Когда вы видите редакторскую или цензорскую — я настаиваю на том, что это не имеет практически никакого значения, — пометку или знаменитый вопросительный крючок на полях вашей рукописи, или сверки, или верстки, то не нужно спорить, а нужно исправить. Говорят, что милиционер тоже человек. Редактор тоже человек. У него есть самолюбие. Если он поставил где-то крючок, то ясно, что автор должен немедленно этот крючок выпрямить в восклицательный знак. А уж то ли получилось, чего редактор хотел, или не то, чаще всего не имеет значения.
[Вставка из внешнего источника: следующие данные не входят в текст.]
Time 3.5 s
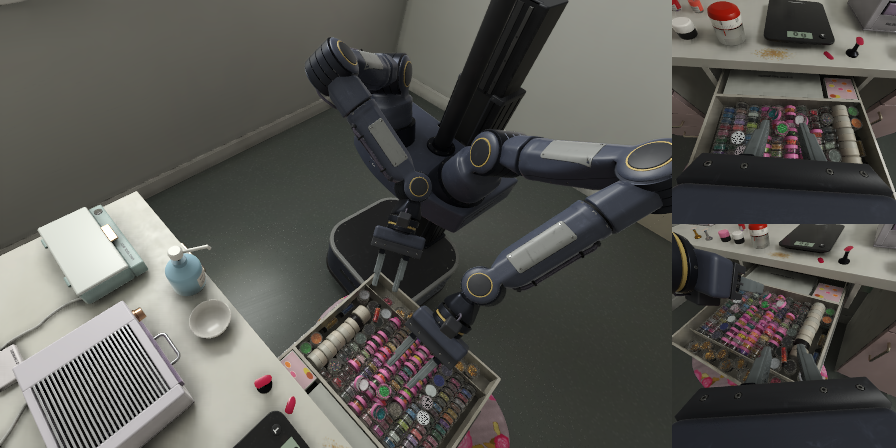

Другое дело, если вы написали что-то откровенно неприемлемое, тогда этот прием не годится. Но мы часто встречаемся с таким количеством крючков, в таких неожиданных местах, что лучше всего иногда просто сделать, скажем, инверсию, поставить другой крючок на полях, переставить слова, по существу, сказать то же самое. Часто этим удовлетворяются.
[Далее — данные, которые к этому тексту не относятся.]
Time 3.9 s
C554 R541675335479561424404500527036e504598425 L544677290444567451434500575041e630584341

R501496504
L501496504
В советской цензуре 50–60-х годов нет того энтузиазма, который мы так часто наблюдали в предшествующие периоды 30–40-х годов. Однажды я был редактором в Литературном институте Союза писателей СССР, который выпускал книги по теории литературы. Всякий раз, когда возникало какое-нибудь сомнение по поводу текста, который мог бы запретить внешний цензор, поэт Соколов, главный редактор этих книг, всего-навсего писал: «высказанные здесь мысли поэта Сельвинского являются его собственными мыслями».

В книге об Олеше я цитировал рассказ самого Олеши о том, как Париж встречал Хрущева во время его известного путешествия по программе борьбы за мир. В этом рассказе повествуется о том, как французы с необыкновенным упоением встречали вождя советского народа и друга всего прогрессивного человечества… Я цитировал Олешу в доказательство того, что он немногим дальше ушел от других песнопевцев этого режима, этих имен, этой концепции.
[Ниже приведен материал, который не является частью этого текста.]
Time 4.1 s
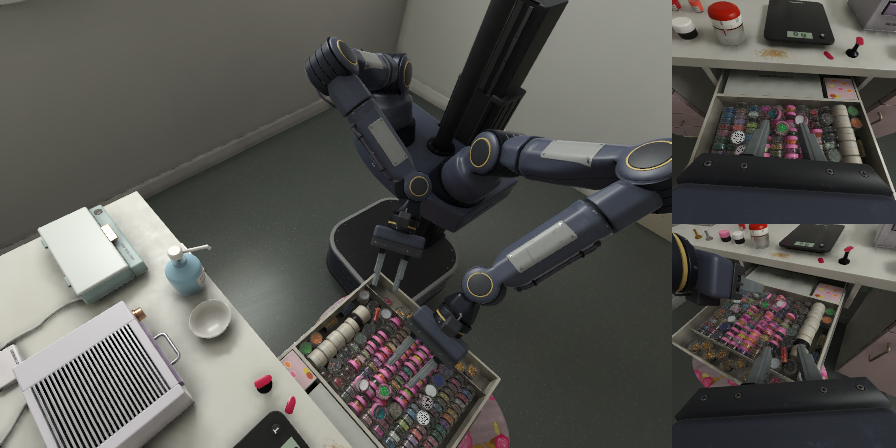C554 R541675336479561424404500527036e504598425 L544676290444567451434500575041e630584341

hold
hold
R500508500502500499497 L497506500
Но произошел октябрьский пленум 1964 года, на котором, как известно, Хрущев был отстранен, а все последующие документы стали утверждать, что он — волюнтарист и субъективист.

Когда очередной раз моя рукопись попала на стол заместителю главного редактора издательства «Искусство» Юлию Германовичу Шубу, то он сам, своей рукой, в которой был красный карандаш, всюду зачеркнул «Хрущев» и написал «волюнтарист и субъективист». И получилась такая ситуация: «Едут по Парижу прямо на зрителя два щеголеватых эскорта мотоциклистов. Едет длинный автомобиль. А в нем субъективист и волюнтарист. Французы в восторге вскидывают руки и кричат: „субъективист и волюнтарист!“» А заканчивается этот сюжет таким образом: «Теперь французы могут спать спокойно, ибо они помнят, что им из кувшина наливает веселое молоко или светлое вино волюнтарист и субъективист».

Это был один из очень немногих случаев, когда я не спорил с цензурой.

В связи с выходом отрывков из «Олеши» в журнале «Байкал» я обнаружил еще одну особенность советской цензуры, которую я назвал бы региональной чертой. В Москве, например, если вы просто пишете «Чингисхан», то никто не обратит на это внимания. Но оказывается, что в Улан-Удэ, который очень близко от Китая, Чингисхан и Батый — это уже фигуры, которые обращают на себя внимание. И поэтому меня попросили в четырех случаях «Чингисхан» снять, в одном оставить. Это я уступил.

Когда я сейчас говорил о том, что вот удалось это, удалось то, то я не хотел бы, чтобы у вас создалась иллюзия наших замечательных побед в борьбе с цензурой. Мы не только побеждали. В частности, я не могу себя считать победителем, потому что за первую же свою книжку получил расстрел, а за три последующие — 25 лет тюрьмы. Так что абсолютной победой это назвать нельзя. Первым моим цензурным поражением после возвращения из тюрьмы было такое: я заполнял авторскую карточку, — известно, в Советском Союзе заполняют карточки, — … там пункт первый — фамилия, пункт второй — имя и так далее, и один из пунктов — «псевдоним».